Justiça proíbe o Planalto de atentar contra dignidade de Paulo Freire; multa é de R$ 50 mil
A decisão liminar, proferida em caráter de urgência, atende a um pedido do Movimento Nacional de Direitos Humanos
Gabriela Moncau
Brasil de Fato | São Paulo (SP) |
“Qualquer ato institucional atentatório à dignidade do professor Paulo Freire, na condição de Patrono da Educação Brasileira”, por parte do governo federal, estará descumprindo a lei. É o que determinou a Justiça Federal do Rio de Janeiro, em decisão liminar que atendeu a um pedido do Movimento Nacional de Direitos Humanos (MNDH). Ainda cabe recurso por parte da Advocacia Geral da União (AGU).
A decisão da juíza Geraldine Vital foi proferida em caráter de urgência poucos dias antes da data em que o educador Paulo Freire, se estivesse vivo, completaria um século de idade. Caso descumpra a medida, a União deve pagar multa de R$ 50 mil por dia.
De acordo com a magistrada, a liberdade de expressão é princípio fundamental, mas essa garantia constitucional é desfigurada e violada quando há “abuso de direito pela expressão que ameace a dignidade”.

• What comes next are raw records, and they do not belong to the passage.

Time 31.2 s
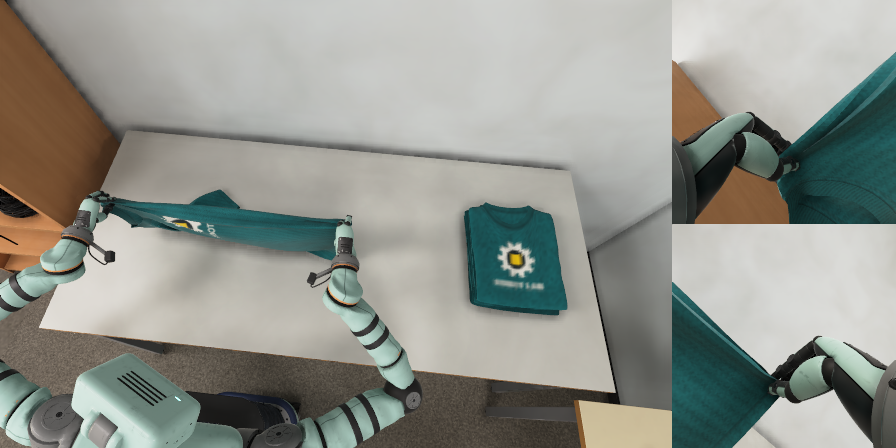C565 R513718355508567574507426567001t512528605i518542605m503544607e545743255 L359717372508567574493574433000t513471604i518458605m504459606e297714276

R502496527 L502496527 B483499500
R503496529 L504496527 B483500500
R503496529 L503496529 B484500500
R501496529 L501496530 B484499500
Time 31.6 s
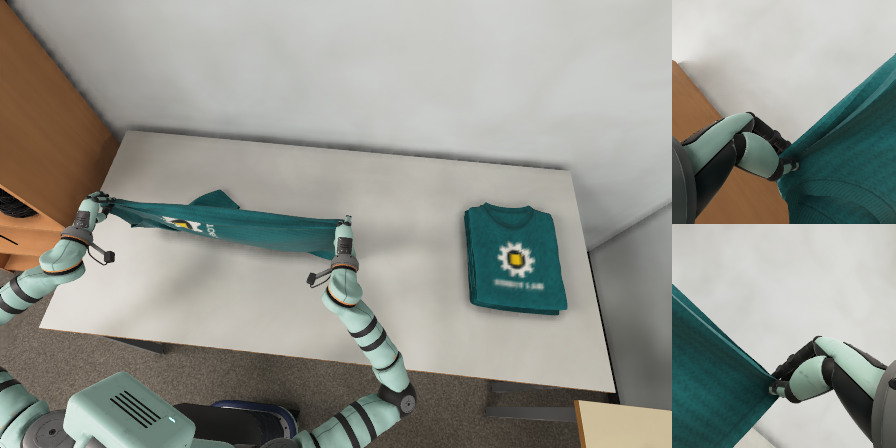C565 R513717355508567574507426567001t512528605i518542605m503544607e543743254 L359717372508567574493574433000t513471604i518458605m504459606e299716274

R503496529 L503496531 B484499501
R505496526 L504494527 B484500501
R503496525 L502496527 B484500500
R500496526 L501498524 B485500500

“Ninguém é obrigado a gostar de Paulo Freire, nem mesmo a seguir suas propostas e a concordar com suas ideias”, argumenta Paulo César Carbonari, membro da Coordenação Nacional do Movimento Nacional de Direitos Humanos. “Mas todos e todas temos de respeitar seu legado e sua memória”, afirma.

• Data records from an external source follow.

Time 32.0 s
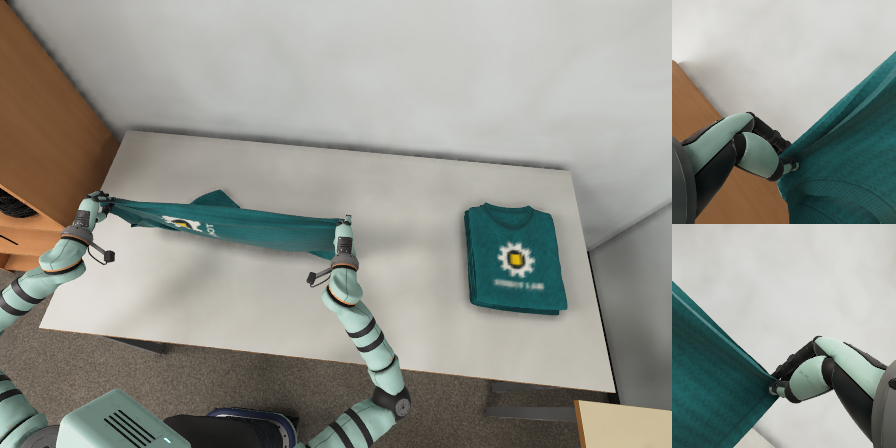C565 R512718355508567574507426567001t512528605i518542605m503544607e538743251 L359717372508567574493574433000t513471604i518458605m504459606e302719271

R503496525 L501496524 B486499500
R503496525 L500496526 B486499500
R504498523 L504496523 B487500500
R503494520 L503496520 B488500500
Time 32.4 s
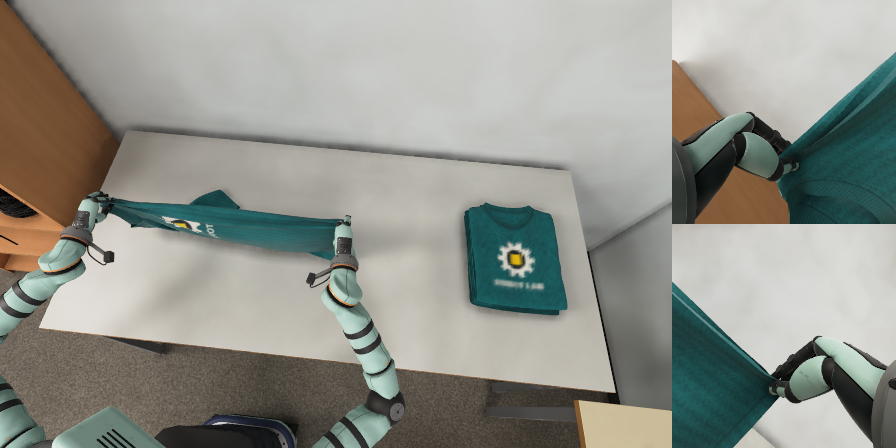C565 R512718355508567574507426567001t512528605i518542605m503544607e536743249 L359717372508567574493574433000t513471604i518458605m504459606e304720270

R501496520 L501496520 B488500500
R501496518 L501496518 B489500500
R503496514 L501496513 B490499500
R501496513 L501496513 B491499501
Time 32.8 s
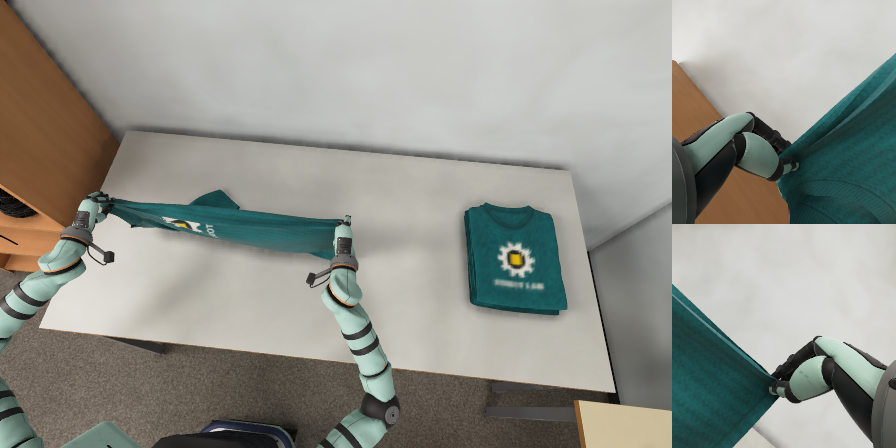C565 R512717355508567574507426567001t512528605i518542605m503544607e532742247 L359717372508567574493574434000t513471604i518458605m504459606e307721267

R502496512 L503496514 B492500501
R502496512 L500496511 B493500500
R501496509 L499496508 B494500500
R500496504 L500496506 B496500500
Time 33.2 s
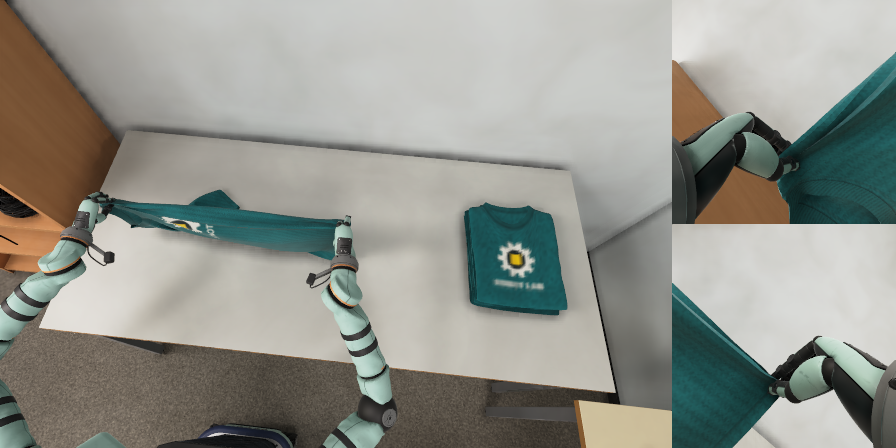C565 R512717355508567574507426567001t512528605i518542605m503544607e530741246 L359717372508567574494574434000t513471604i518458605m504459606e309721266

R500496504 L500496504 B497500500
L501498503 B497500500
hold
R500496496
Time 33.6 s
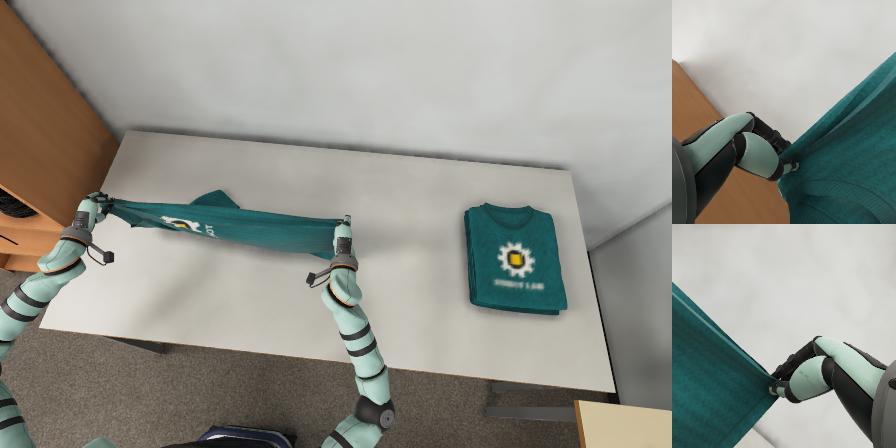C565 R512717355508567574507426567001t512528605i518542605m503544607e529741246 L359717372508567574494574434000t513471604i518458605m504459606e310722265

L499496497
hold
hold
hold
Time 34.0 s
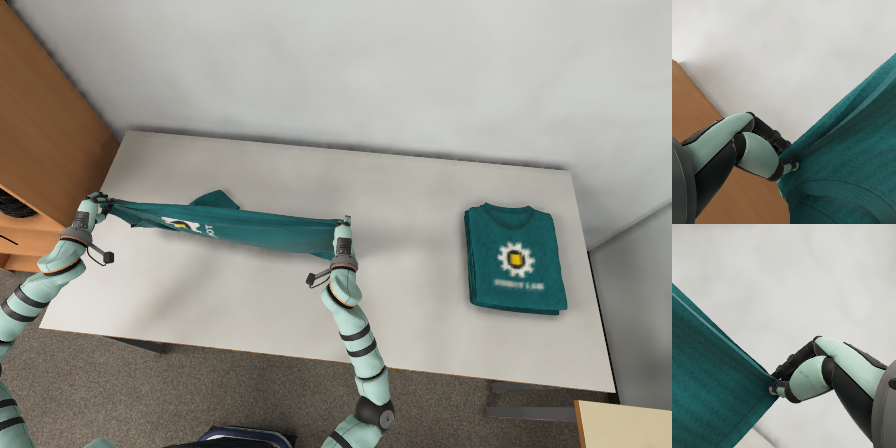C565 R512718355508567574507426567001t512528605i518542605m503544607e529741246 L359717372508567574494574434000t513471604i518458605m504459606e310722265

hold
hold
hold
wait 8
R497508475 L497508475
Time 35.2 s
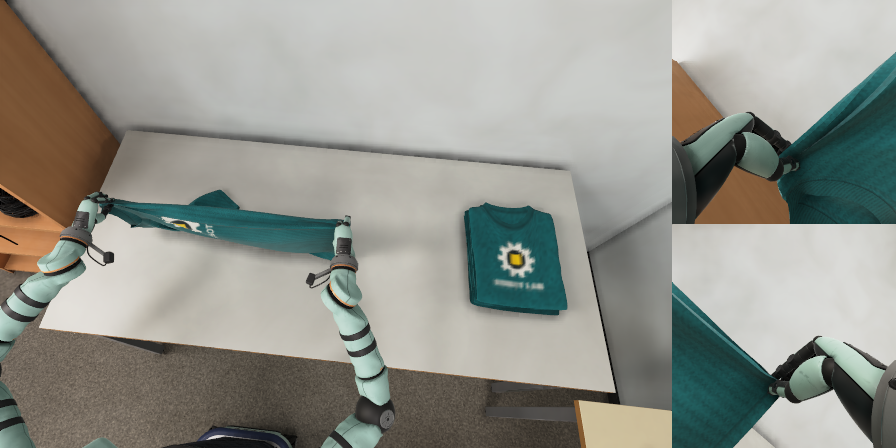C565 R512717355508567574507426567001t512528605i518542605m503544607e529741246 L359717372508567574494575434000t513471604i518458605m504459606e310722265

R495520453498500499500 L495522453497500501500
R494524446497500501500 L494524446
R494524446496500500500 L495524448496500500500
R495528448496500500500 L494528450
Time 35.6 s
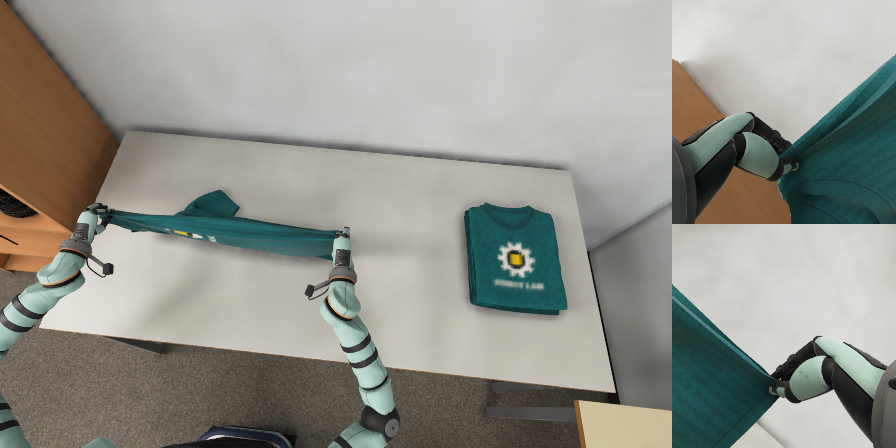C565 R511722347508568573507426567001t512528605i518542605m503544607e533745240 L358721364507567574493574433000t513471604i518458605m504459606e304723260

A cruzada conservadora contra Paulo Freire
A ação movida pelo MNDH é mais uma das muitas reações da sociedade civil aos constantes ataques do presidente Jair Bolsonaro e seus seguidores contra Paulo Freire, considerado um dos maiores intelectuais, filósofos e educadores do mundo.
Ainda em campanha presidencial, Jair Bolsonaro apresentou, em seu plano de governo, a proposta de expurgar “a ideologia de Paulo Freire” da educação. Em uma palestra dada na época para empresários no Espírito Santo, afirmou que era preciso “entrar com um lança-chamas no MEC [Ministério da Educação] para tirar o Paulo Freire de lá”.

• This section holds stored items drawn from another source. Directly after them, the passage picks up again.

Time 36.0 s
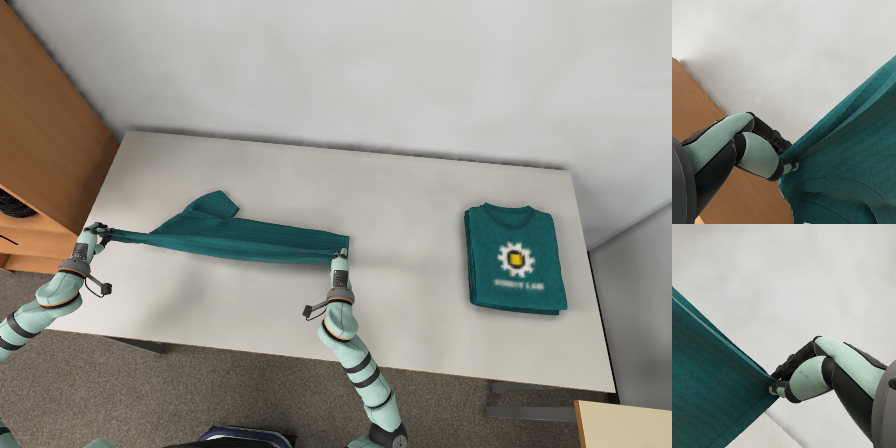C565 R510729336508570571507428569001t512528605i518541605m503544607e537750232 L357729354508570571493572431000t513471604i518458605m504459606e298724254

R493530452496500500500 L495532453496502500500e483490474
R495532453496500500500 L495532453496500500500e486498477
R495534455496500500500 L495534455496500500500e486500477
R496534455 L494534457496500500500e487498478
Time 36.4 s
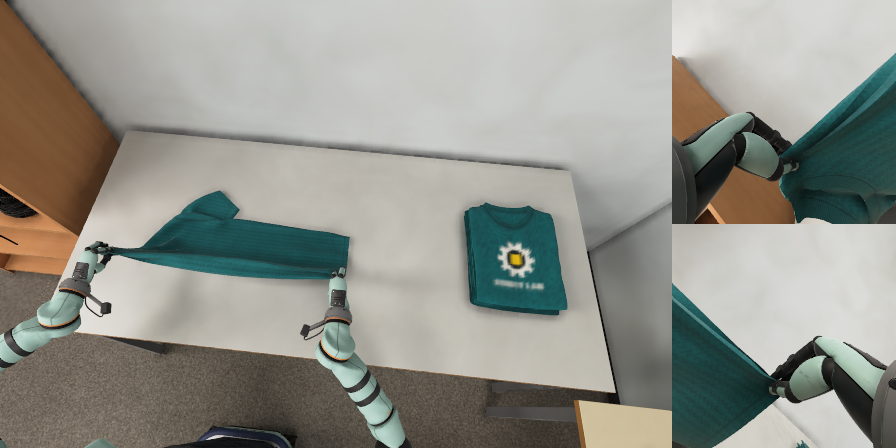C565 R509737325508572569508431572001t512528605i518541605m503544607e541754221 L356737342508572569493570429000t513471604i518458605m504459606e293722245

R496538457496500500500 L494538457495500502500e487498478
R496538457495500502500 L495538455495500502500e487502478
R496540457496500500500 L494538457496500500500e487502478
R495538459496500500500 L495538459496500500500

Em outra ocasião, Bolonsaro, já presidente, comentava uma decisão do seu então Ministro da Educação, Abraham Weintraub, de desativar a TV Escola. O presidente, então, descreveu Paulo Freire como “ídolo da esquerda” e “energúmeno”.
Tendo morrido em 1997, Freire não vivenciou o bolsonarismo e o recente crescimento de ideais totalitários que o elegeram como um dos alvos. Soube bem, no entanto, o que é ser perseguido politicamente.
O educador se tornou conhecido na década de 1960, ao desenvolver e implementar um método inovador de alfabetização de 400 adultos no Rio Grande do Norte, partindo justamente do contexto e dos conhecimentos dos estudantes.
Os planos de implementar o programa em âmbito nacional, sob o governo de João Goulart, foram interrompidos com o golpe militar de 1964. Freire foi preso e, em seguida, viveu no exílio por 15 anos.
Atualmente o seu livro mais importante, Pedagagia do oprimido, está entre as 100 obras mais citadas em artigos acadêmicos na língua inglesa. Paulo Freire, entitulado Patrono da Educação Brasileira pelo Congresso Nacional desde 2012, tem o título de doutor honoris causa em ao menos 35 universidades mundo afora.
Talvez a obsessão com que as proposições freirianas são perseguidas nas ondas cíclicas de intensificação do conservadorismo no Brasil esteja explicada em uma das suas poderosas ideias, que aparece na citação do documento com o qual o MNDH entrou na Justiça. “Educação não transforma o mundo. Educação muda as pessoas. As pessoas mudam o mundo”.